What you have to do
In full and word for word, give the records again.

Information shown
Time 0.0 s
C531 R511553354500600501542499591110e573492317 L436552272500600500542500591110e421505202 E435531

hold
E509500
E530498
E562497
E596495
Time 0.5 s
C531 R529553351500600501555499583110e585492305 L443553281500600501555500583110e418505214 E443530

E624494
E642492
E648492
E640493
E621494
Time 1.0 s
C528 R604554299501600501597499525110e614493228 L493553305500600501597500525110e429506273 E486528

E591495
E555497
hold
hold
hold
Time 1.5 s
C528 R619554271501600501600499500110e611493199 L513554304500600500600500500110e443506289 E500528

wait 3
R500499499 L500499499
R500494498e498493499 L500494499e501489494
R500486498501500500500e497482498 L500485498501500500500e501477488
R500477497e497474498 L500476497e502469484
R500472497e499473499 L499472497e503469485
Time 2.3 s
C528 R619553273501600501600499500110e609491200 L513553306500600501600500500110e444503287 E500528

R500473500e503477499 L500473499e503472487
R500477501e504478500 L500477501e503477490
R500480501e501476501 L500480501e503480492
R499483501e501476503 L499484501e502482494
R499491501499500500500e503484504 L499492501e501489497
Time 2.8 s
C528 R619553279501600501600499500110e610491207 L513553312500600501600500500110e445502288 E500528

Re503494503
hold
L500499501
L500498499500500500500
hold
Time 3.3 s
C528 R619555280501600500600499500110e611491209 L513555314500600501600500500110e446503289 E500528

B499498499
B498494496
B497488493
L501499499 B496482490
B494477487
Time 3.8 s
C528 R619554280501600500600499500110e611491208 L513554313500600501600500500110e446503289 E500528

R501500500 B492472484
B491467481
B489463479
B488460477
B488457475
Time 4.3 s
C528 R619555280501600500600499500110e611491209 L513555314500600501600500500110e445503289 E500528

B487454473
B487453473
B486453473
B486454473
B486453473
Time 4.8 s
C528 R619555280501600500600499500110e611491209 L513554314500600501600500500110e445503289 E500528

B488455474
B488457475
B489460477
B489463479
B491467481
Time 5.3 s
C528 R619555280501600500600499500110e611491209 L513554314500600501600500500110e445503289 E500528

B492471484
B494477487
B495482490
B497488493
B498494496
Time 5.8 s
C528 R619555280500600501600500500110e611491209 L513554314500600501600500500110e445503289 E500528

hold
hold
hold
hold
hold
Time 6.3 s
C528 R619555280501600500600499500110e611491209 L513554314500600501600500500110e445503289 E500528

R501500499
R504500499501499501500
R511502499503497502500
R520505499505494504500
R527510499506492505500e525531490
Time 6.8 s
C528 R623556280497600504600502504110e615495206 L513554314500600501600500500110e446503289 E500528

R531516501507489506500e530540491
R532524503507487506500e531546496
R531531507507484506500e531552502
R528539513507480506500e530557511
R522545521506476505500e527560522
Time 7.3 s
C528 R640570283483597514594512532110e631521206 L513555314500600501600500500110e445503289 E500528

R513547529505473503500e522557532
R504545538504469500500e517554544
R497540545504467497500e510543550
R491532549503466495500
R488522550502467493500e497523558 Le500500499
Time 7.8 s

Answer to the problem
Time 0.0 s
C531 R511553354500600501542499591110e573492317 L436552272500600500542500591110e421505202 E435531

hold
E509500
E530498
E562497
E596495
Time 0.5 s
C531 R529553351500600501555499583110e585492305 L443553281500600501555500583110e418505214 E443530

E624494
E642492
E648492
E640493
E621494
Time 1.0 s
C528 R604554299501600501597499525110e614493228 L493553305500600501597500525110e429506273 E486528

E591495
E555497
hold
hold
hold
Time 1.5 s
C528 R619554271501600501600499500110e611493199 L513554304500600500600500500110e443506289 E500528

wait 3
R500499499 L500499499
R500494498e498493499 L500494499e501489494
R500486498501500500500e497482498 L500485498501500500500e501477488
R500477497e497474498 L500476497e502469484
R500472497e499473499 L499472497e503469485
Time 2.3 s
C528 R619553273501600501600499500110e609491200 L513553306500600501600500500110e444503287 E500528

R500473500e503477499 L500473499e503472487
R500477501e504478500 L500477501e503477490
R500480501e501476501 L500480501e503480492
R499483501e501476503 L499484501e502482494
R499491501499500500500e503484504 L499492501e501489497
Time 2.8 s
C528 R619553279501600501600499500110e610491207 L513553312500600501600500500110e445502288 E500528

Re503494503
hold
L500499501
L500498499500500500500
hold
Time 3.3 s
C528 R619555280501600500600499500110e611491209 L513555314500600501600500500110e446503289 E500528

B499498499
B498494496
B497488493
L501499499 B496482490
B494477487
Time 3.8 s
C528 R619554280501600500600499500110e611491208 L513554313500600501600500500110e446503289 E500528

R501500500 B492472484
B491467481
B489463479
B488460477
B488457475
Time 4.3 s
C528 R619555280501600500600499500110e611491209 L513555314500600501600500500110e445503289 E500528

B487454473
B487453473
B486453473
B486454473
B486453473
Time 4.8 s
C528 R619555280501600500600499500110e611491209 L513554314500600501600500500110e445503289 E500528

B488455474
B488457475
B489460477
B489463479
B491467481
Time 5.3 s
C528 R619555280501600500600499500110e611491209 L513554314500600501600500500110e445503289 E500528

B492471484
B494477487
B495482490
B497488493
B498494496
Time 5.8 s
C528 R619555280500600501600500500110e611491209 L513554314500600501600500500110e445503289 E500528

hold
hold
hold
hold
hold
Time 6.3 s
C528 R619555280501600500600499500110e611491209 L513554314500600501600500500110e445503289 E500528

R501500499
R504500499501499501500
R511502499503497502500
R520505499505494504500
R527510499506492505500e525531490
Time 6.8 s
C528 R623556280497600504600502504110e615495206 L513554314500600501600500500110e446503289 E500528

R531516501507489506500e530540491
R532524503507487506500e531546496
R531531507507484506500e531552502
R528539513507480506500e530557511
R522545521506476505500e527560522
Time 7.3 s
C528 R640570283483597514594512532110e631521206 L513555314500600501600500500110e445503289 E500528

R513547529505473503500e522557532
R504545538504469500500e517554544
R497540545504467497500e510543550
R491532549503466495500
R488522550502467493500e497523558 Le500500499
Time 7.8 s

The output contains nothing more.